- Source: The Man Born to Be King
The Man Born to Be King is a radio drama based on the life of Jesus, produced and broadcast by the BBC during the Second World War. It is a play cycle consisting of twelve plays depicting specific periods in Jesus' life, from the events surrounding his birth to his death and resurrection. It was first broadcast by the BBC Home Service on Sunday evenings, beginning on 21 December 1941, with new episodes broadcast at 4-week intervals, ending on 18 October 1942. The series was written by novelist and dramatist Dorothy L. Sayers, and produced by Val Gielgud, with Robert Speaight as Jesus.

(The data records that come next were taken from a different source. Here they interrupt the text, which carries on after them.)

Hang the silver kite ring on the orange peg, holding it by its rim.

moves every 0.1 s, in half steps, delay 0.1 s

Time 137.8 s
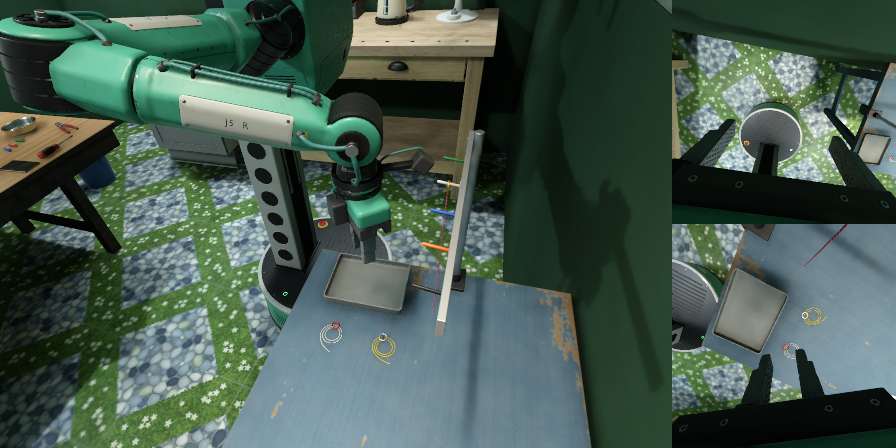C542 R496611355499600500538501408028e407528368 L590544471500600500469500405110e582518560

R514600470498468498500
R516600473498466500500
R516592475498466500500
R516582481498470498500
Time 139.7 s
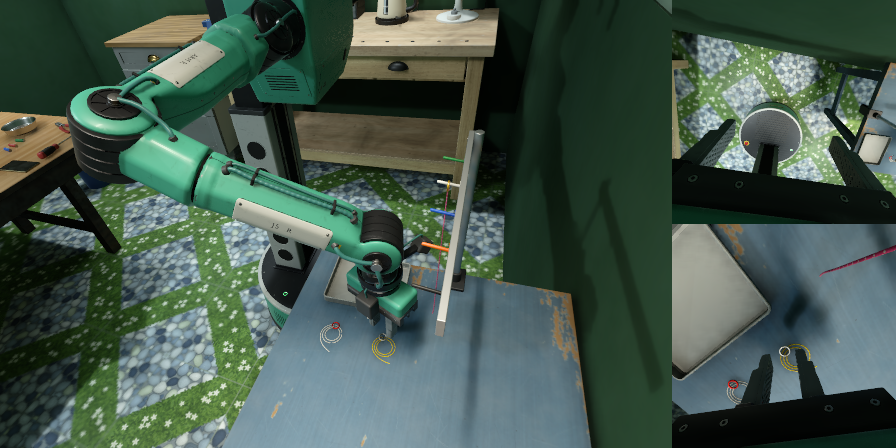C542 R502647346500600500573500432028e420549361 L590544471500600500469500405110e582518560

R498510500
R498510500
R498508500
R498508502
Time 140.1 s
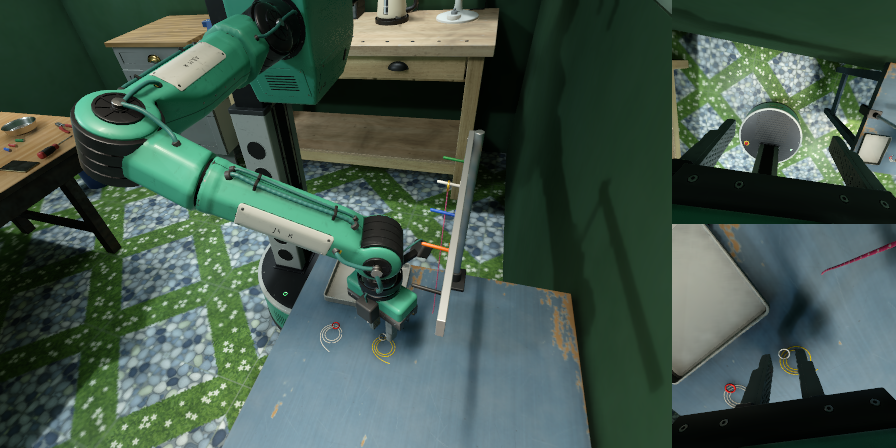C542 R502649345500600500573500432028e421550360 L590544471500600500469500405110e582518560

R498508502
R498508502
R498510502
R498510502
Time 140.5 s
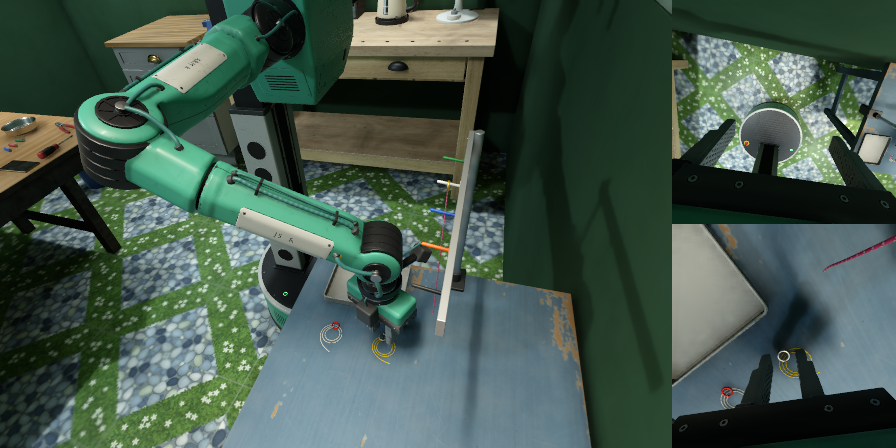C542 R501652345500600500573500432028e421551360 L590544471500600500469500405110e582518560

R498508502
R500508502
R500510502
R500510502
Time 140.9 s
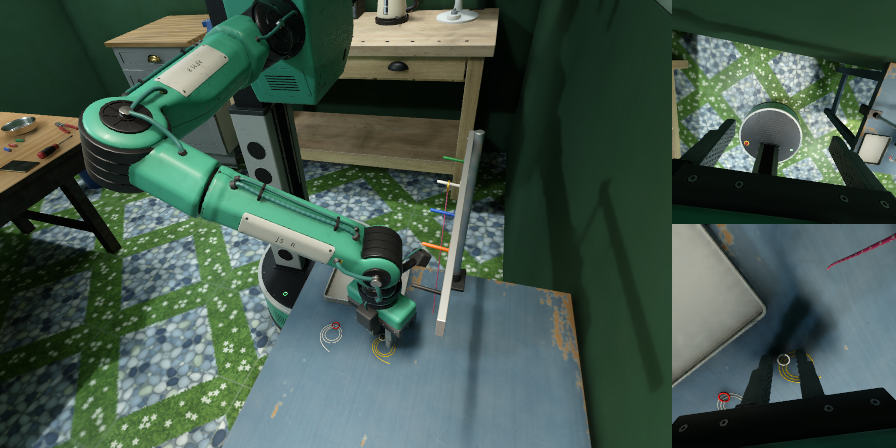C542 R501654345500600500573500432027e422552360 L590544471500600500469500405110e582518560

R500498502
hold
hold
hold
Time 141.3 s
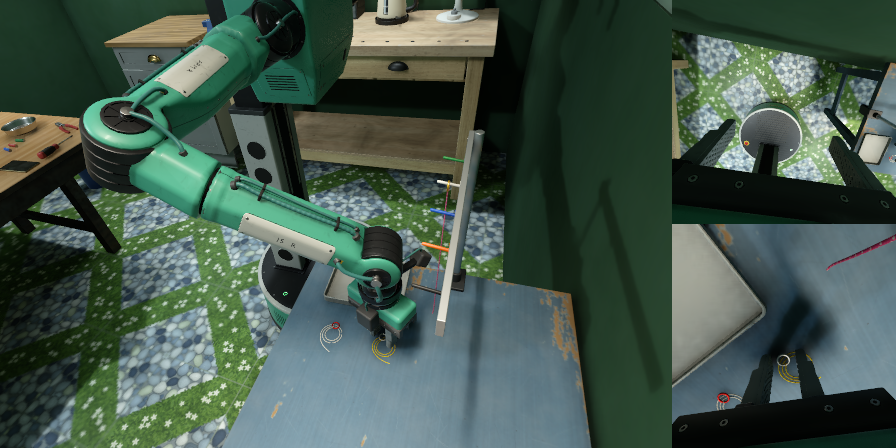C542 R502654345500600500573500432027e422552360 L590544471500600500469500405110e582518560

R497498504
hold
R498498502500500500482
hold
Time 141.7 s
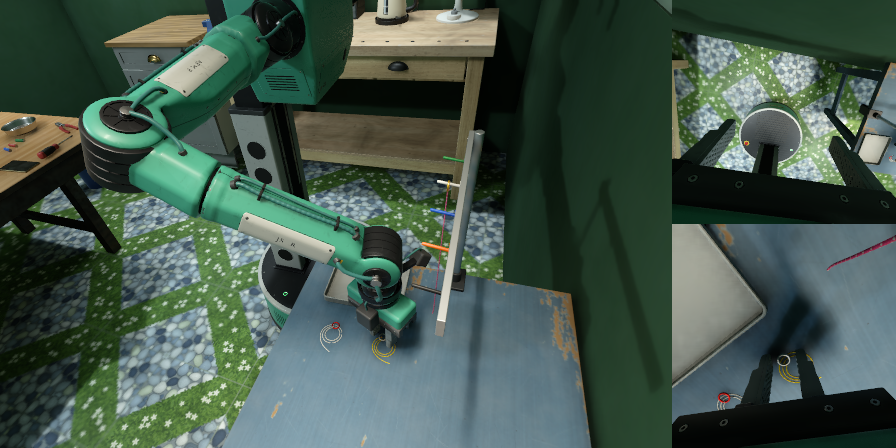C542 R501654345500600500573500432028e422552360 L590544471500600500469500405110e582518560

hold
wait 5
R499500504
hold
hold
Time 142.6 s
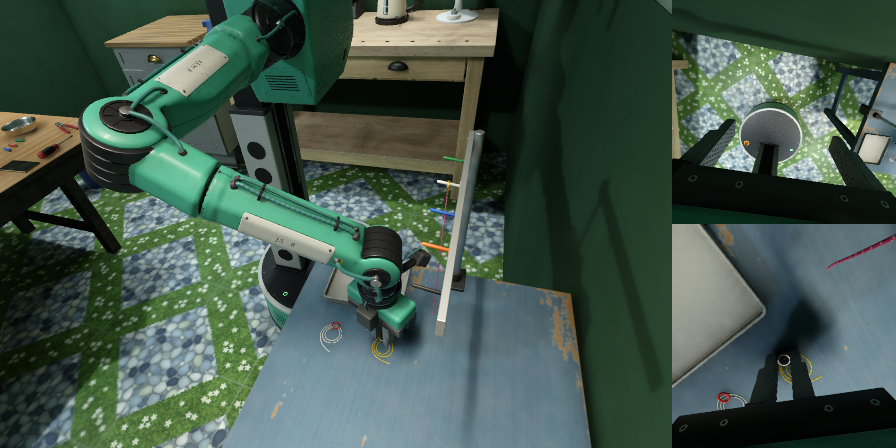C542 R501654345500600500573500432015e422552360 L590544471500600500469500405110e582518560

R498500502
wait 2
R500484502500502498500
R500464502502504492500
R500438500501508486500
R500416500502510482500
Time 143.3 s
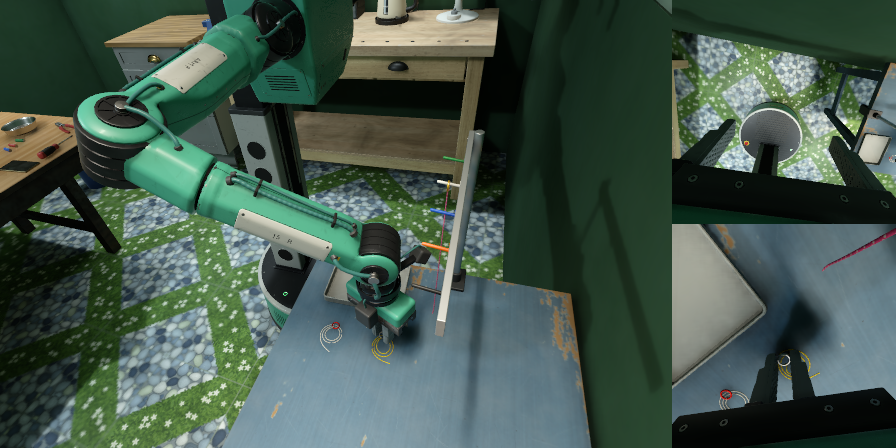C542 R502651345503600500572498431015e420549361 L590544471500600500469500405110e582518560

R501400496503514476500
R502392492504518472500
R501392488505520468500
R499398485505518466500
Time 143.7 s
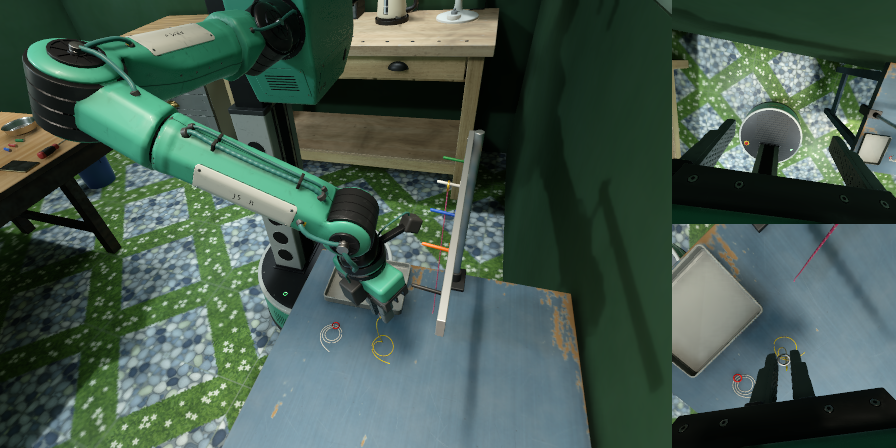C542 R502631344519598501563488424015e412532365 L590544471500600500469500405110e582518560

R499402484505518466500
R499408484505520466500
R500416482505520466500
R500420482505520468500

The twelve plays in the cycle are:
Kings in Judea
The King's Herald
A Certain Nobleman
The Heirs to the Kingdom
The Bread of Heaven
The Feast of Tabernacles
The Light and the Life
Royal Progress
The King's Supper
The Princes of This World
King of Sorrows
The King Comes to His Own
The project aroused a storm of controversy, even before it was broadcast. Objections arose to the very idea—atheists complained of Christian propaganda, while devout Christians declared that the BBC would be committing blasphemy by allowing the Christ to be impersonated by a human actor—and also to Sayers' approach to the material. Sayers, who felt that the inherent drama of the Gospel story had become muffled by familiarity and a general failure to think of its characters as real people, was determined to give the plays dramatic immediacy, featuring realistic, identifiable characters with human emotions, motivations, and speech-patterns. The decision to have the characters speak in contemporary colloquial English was, by itself, the cause of much disquiet among those more accustomed to Jesus and his followers using the polished and formal words of the King James Bible.
In the event, although it continued to be criticised by conservative Christians—one group going so far as to proclaim the Fall of Singapore in February 1942 to be a sign of God's displeasure with the series—The Man Born to Be King was generally considered a great success, both as drama and as biblical representation. The public reaction to the series is described by J. W. Welch, the Director of Religious Broadcasting B.B.C., in his foreword to the play scripts. These were first published in 1943, with Sayers' lengthy introduction, illuminating her attitude to the work and the reasoning behind particular aspects of her dramatisation, and with notes and commentary by the author on each of the twelve plays. The book of the scripts was published in its 22nd impression in 1957, and subsequently.
Other versions
In April 1944 Episodes 8, 9, 10, 11 and 12 were repeated as a Crucifixion/Resurrection sequence for Easter Week. Again Gielgud produced and Speaight was Jesus, but they were done afresh - for instance, Deryck Guyler played the disciple Andrew which he had not before.
Four other full versions were made by the BBC:
Directed by Noel Iliff 1947–48, with Raf de la Torre as Jesus
Directed by Peter Watts 23 December 1951, with Deryck Guyler as Jesus
Directed by William Glen-Doepel 17 February 1965, with Tom Fleming as Jesus
Directed by Raymond Raikes World Service 1967, first aired domestically 19 January 1975
The last version was the first in stereo. It starred John Westbrook as Jesus, Gabriel Woolf, Denys Blakelock, Denise Bryer, Trevor Martin, Norman Shelley and Robert Eddison. This version was repeated from 6–21 December 2007 on BBC 7, after Christmas in 2008–2009 and from 18 April – 3 May 2011 on BBC7's replacement, BBC Radio 4 Extra.
The Raymond Raikes production reduced the episodes from one hour to forty-five minutes, and condensed the casts in various ways—for instance by making The Evangelist, the narrator figure, the same voice as John the disciple (an identification strongly supported by the text of the fifth play).
Heron Carvic, originally suggested by the writer, played Caiaphas in every version of the cycle (as well as in the broadcast of Sayers' Lichfield Passion The Just Vengeance in 1947). Alan Wheatley played Judas in all but the 1965 production. Similarly John Laurie played his original parts of Gestas in four of the productions, and John the Baptist in three. Many other castings overlapped — Raf de la Torre, a regular in Sayers' religious plays, was Jesus in the first full revival, and then had small parts in both of the 1960s productions.
No copies of the original version are held by the BBC, although recordings do exist elsewhere—only "King of Sorrows" from the original broadcast is completely missing. The 1951/2 version is held on vinyl at the British Library.